Как род бытия (знания) Аристотель характеризует искусство на основе категории «отношения», конкретно отношения «подражания». «Эпос и трагедия, – пишет Аристотель, – а также комедия, дифирамбическая поэзия и большая часть авлетики и кифаристики – все они являются вообще подражанием»[238]
. Еще одну характеристику искусства мы встречаем при различении поэзии и истории; здесь различение происходит с использованием категориальных представлений о «возможном», «общем», «частном», «прошлом».«Из сказанного ясно, что задача поэта – говорить не о происшедшем, а о том, что могло бы случиться, о возможном по вероятности или необходимости. Историк и поэт различаются не тем, что один говорит стихами, а другой прозой. Ведь сочинения Геродота можно было бы переложить в стихи, и все-таки это была бы такая же история в метрах, как и без метров. Разница в том, что один рассказывает о происшедшем, другой о том, что могло бы произойти. Вследствие этого поэзия содержит в себе более философского и серьезного элемента, чем история: она представляет более общее, а история – частное. Общее состоит в изображении того, что приходится говорить или делать по вероятности или по необходимости человеку, обладающему теми или другими качествами»[239]

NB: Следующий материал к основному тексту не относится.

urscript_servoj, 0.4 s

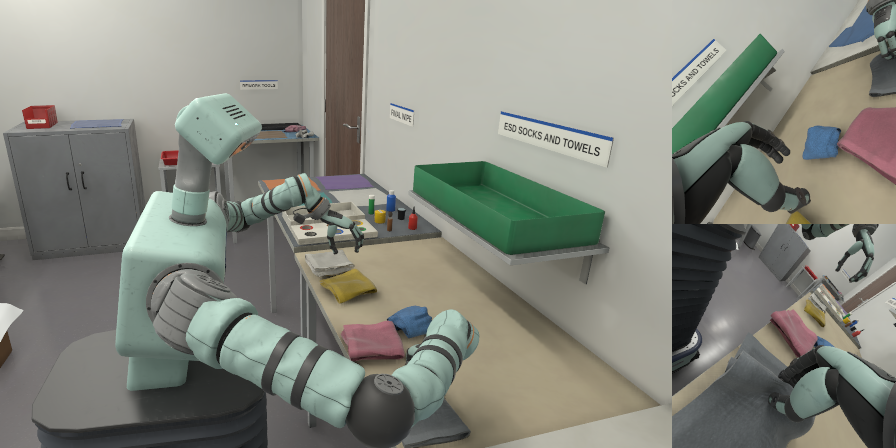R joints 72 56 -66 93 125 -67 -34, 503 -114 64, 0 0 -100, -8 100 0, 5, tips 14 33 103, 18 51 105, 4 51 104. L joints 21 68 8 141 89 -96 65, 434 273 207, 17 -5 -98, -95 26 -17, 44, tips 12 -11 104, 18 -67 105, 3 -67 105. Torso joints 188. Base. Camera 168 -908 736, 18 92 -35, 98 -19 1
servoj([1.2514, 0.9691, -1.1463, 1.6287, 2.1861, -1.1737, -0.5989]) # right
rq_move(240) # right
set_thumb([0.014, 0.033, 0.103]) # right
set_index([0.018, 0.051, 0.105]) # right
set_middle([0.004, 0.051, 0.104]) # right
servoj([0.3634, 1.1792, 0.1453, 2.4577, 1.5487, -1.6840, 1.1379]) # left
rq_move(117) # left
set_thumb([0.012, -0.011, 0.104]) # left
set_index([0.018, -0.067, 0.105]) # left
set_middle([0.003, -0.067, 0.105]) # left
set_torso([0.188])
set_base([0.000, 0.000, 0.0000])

.Отдельные виды искусств Стагирит различает на основе категории «вид»[240]
. Хорошим примером построения исходных идеальных объектов («начал») является определение и характеристика трагедии.«Итак, трагедия есть воспроизведение действия серьезного и законченного, имеющего определенный объем, речью украшенной, различными ее видами отдельно в различных частях, – воспроизведение действием, а не рассказом, совершающее посредством сострадания и страха очищение подобных чувств… Так как трагедия есть воспроизведение действия, а действие совершается какими-нибудь действующими лицами, которые непременно имеют те или другие качества характера и ума, и по ним мы определяем и качества действий, то естественными причинами действий являются две: мысль и характер. И соответственно им все достигают или не достигают своей цели. Воспроизведение действия – это фабула. Фабулой я называю сочетание событий. Характером – то, на основании чего мы определяем качества действующих лиц. Мыслью – то, посредством чего говорящие доказывают что-нибудь или просто выражают свое мнение»[241]

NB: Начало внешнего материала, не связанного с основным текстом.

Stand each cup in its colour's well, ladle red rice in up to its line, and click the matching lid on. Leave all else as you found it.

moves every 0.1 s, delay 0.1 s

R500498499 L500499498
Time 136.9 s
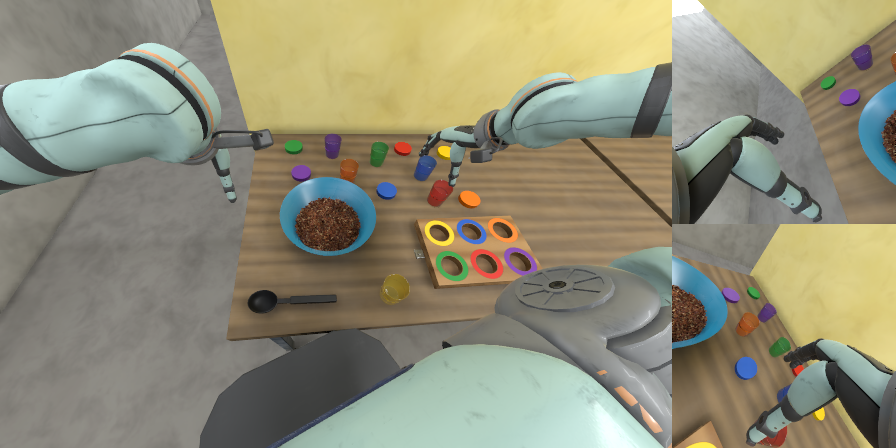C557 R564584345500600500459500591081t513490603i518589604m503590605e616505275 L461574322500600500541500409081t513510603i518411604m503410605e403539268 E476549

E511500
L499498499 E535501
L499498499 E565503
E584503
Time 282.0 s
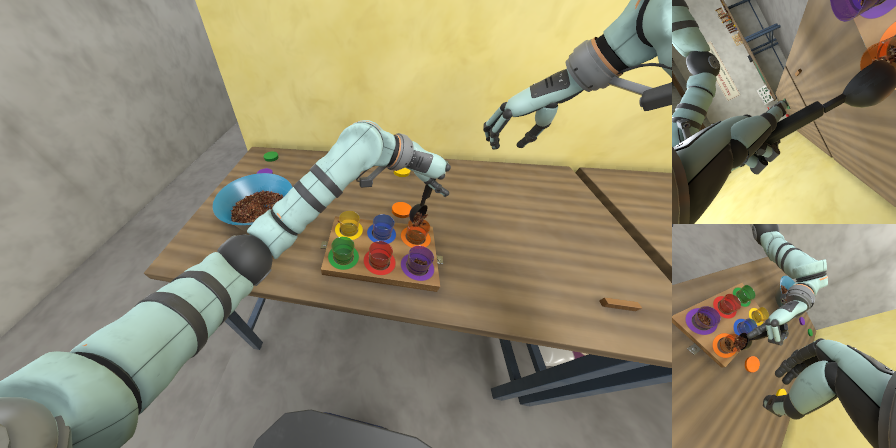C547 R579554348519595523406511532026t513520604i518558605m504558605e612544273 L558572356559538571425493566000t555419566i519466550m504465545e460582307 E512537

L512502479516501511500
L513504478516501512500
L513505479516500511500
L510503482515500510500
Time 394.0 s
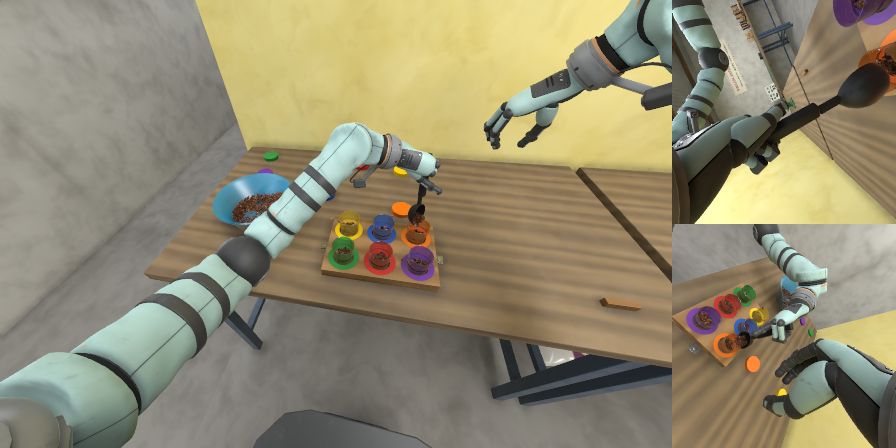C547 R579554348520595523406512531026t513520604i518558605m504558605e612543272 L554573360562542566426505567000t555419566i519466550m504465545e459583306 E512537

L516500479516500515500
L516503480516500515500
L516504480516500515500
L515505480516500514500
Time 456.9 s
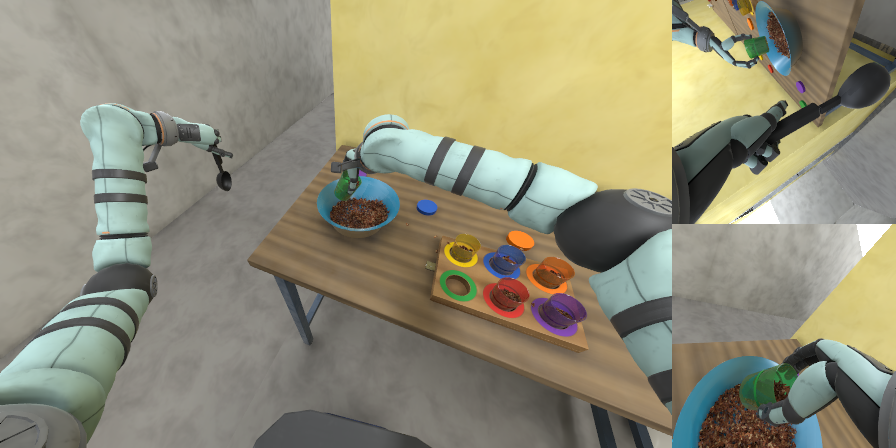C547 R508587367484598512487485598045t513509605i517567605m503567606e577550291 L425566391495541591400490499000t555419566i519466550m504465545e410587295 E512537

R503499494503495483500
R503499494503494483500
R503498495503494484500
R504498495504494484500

.Мы видим, что Аристотель приписывает трагедии такие свойства как подражение действию, которое серьезное и законченное, имеет определенный объем, украшено речью, вызывает сострадание, способствует очищению чувств (знаменитый аристотелевский катарсис). Дальше Аристотель раскрывает эти свойства. Как Стагирит нащупал эти все эти характеристики и свойства трагедии – отдельный вопрос, но явно это идеальные построения, позволяющие рассуждать без противоречий и схватывающие, по Аристотелю, сущность трагедии.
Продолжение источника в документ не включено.